A Igreja Católica vem conquistando a manchete dos principais veículos de comunicação do país. Recentes e polêmicas declarações têm movimentado a opinião de católicos e não-católicos. Dogmas pré-estabelecidos ainda no Império Romano nos fazem refletir a respeito do papel desta importante instituição religiosa em nossos novos tempos.
As singulares discussões tiveram início com maior intensidade no início de março, quando o arcebispo da diocese de Olinda e Recife, José Cardoso Sobrinho, excomungou todos os envolvidos em um aborto de uma menina de nove anos [o fato: a criança ficou grávida depois de ter sido estuprada pelo padrasto e, segundo os médicos, a menina não tinha condições físicas de dar continuidade à gestação].
Especialistas afirmaram na ocasião que a decisão de José Cardoso foi no mínimo precipitada, já que o religioso não teria levado em conta um dos principais valores da Igreja, a misericórdia. Imediatamente à decisão, o Vaticano publicou uma resposta. O artigo é assinado pelo presidente da Pontifícia Academia para a Vida, o arcebispo Salvatore Rino Fisichella. Ele diz, sobre a menina de nove anos: ‘Antes de pensar em excomunhão, era necessário e urgente salvaguardar sua vida inocente, devolvendo a ela um nível de humanidade, da qual nós, homens da Igreja, deveríamos ser os anunciadores e mestres.’ O monsenhor Fisichella afirma ainda que os médicos merecem respeito profissional e que atuaram em defesa da vida da menina.
‘Forte presença na mídia’
Dias depois outra declaração polêmica foi propagada pelo menor país do mundo. Um longo artigo publicado pelo jornal L´Osservatore Romano, por ocasião do Dia Internacional da Mulher, disse que a máquina de lavar talvez tenha feito mais pela liberação da mulher no século 20 do que a pílula anticoncepcional ou o acesso ao mercado de trabalho. O título era ‘A Máquina de lavar e a liberação das mulheres – ponha detergente, feche a tampa e relaxe’. ‘O que no século 20 fez mais para liberar as mulheres ocidentais?’, questiona o artigo, escrito por uma mulher. ‘O debate é acalorado. Alguns dizem que a pílula, alguns dizem que o direito ao aborto e alguns (dizem que) o direito a trabalhar fora de casa. Alguns, porém, ousam ir além: a máquina de lavar.’

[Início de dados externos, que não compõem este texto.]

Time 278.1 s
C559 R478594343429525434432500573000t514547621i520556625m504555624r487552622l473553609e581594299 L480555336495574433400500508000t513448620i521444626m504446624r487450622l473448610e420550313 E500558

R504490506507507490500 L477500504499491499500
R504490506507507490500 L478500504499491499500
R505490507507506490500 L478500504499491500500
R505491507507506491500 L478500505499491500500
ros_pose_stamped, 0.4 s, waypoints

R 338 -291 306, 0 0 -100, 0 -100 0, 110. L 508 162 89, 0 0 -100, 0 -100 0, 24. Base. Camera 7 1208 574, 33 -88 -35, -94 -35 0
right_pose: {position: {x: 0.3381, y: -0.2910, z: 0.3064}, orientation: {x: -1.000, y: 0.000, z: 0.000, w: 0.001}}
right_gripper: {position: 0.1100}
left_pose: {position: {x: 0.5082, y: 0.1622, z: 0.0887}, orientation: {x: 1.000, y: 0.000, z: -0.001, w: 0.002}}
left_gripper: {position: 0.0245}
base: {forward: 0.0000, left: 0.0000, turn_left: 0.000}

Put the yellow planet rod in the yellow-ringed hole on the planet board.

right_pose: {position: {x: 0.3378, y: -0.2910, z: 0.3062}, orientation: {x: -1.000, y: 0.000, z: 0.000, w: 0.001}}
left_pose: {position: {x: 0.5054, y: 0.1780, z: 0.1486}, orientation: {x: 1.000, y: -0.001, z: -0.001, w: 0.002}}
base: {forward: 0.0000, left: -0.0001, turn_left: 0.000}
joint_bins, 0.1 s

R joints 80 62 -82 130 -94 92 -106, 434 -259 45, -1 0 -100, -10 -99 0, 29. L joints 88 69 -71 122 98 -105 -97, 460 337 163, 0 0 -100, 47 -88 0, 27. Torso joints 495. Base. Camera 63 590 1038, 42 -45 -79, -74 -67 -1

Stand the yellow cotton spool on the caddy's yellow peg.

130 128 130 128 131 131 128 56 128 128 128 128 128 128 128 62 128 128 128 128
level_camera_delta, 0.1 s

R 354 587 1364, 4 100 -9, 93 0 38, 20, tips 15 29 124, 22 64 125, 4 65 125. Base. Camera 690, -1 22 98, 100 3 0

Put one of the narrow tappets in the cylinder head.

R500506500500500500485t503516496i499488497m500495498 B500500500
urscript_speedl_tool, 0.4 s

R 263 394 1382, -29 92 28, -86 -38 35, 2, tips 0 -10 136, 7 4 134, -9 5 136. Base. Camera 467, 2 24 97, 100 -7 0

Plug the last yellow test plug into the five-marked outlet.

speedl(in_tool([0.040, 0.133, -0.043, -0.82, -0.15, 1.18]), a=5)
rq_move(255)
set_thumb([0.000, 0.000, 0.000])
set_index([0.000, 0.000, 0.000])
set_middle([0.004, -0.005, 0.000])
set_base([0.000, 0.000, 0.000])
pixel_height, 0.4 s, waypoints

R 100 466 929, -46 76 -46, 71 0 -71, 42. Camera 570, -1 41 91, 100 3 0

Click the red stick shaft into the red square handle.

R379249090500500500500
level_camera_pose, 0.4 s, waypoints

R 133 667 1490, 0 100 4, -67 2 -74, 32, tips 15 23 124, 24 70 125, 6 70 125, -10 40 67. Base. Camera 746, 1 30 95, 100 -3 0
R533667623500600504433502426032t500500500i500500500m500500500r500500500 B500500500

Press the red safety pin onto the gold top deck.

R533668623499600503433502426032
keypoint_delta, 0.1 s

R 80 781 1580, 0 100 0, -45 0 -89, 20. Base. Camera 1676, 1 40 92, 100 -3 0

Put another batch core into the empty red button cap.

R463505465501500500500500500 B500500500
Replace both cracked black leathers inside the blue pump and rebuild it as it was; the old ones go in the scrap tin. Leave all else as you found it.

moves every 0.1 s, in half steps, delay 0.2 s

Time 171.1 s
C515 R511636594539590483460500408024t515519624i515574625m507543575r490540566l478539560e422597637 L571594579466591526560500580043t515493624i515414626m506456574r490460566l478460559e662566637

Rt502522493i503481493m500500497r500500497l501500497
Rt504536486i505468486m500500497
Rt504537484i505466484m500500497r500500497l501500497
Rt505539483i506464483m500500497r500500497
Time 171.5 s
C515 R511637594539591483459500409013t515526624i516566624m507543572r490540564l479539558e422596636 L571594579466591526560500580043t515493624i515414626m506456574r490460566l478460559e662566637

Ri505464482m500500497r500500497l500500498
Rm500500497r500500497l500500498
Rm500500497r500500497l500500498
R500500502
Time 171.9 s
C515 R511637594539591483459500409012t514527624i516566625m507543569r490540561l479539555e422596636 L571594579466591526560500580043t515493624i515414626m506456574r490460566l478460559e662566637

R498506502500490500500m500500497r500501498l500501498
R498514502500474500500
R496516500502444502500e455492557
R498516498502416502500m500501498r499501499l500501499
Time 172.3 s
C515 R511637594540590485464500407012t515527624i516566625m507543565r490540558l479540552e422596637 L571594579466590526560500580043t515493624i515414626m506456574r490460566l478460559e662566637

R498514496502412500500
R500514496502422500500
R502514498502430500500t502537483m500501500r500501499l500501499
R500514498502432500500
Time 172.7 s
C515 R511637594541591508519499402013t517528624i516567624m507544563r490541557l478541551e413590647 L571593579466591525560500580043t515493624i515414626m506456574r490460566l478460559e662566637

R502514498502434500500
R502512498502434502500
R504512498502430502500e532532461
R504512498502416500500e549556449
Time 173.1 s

Já o papa Bento 16, em recente visita à África, afirmou que a Aids ‘é uma tragédia que não pode ser superada com o dinheiro e nem com a distribuição de preservativos, os quais podem aumentar os problemas’. Conforme relatório anual do Programa Conjunto das Nações Unidas sobre HIV/Aids, existem no mundo aproximadamente 33 milhões de pessoas vivendo com HIV/Aids. A África sub-saariana é a área mais afetada, com aproximadamente dois terços do total mundial (22,5 milhões de pessoas); desse número, três quartos são do sexo feminino. A região também concentra 76% das mortes pela doença.
Os jornais, o rádio, a televisão e principalmente a internet tornaram-se fontes democráticas de informação. Os fatos são propagados pelo mundo em razão de segundos.
Antes, as declarações da Igreja não chegavam ao conhecimento da grande audiência; hoje, pequenas ações ganham com facilidade a pauta principal dos veículos de mídia. A globalização e a informação como fonte de sobrevivência do mundo moderno fizeram com que a Igreja perdesse o controle. Manoel Jesus, professor da Escola de Comunicação Social da Universidade Católica de Pelotas, em um artigo sobre o papel da mídia ao divulgar a religião, explica de que forma esta mudança aconteceu. ‘Durante muito tempo, a Igreja Católica deteve o maior de todos os meios de comunicação que se tem conhecimento na História: o púlpito. O lugar de onde se fazia a pregação também era o lugar de onde partiam as orientações, os anátemas, as boas e as más notícias. A partir da metade do século passado, quando a sociedade, gradativamente, deixou de ser rural, para ser iminentemente urbana, este eixo também se deslocou e a Igreja não soube encontrar o seu lugar. Acreditou que, mesmo na periferia, continuaria a exercer seu poder de sedução e atração. Enganou-se: competindo com a sua pregação, além dos meios de comunicação, surgiram outros credos religiosos, que aliaram ao púlpito uma forte presença na mídia.’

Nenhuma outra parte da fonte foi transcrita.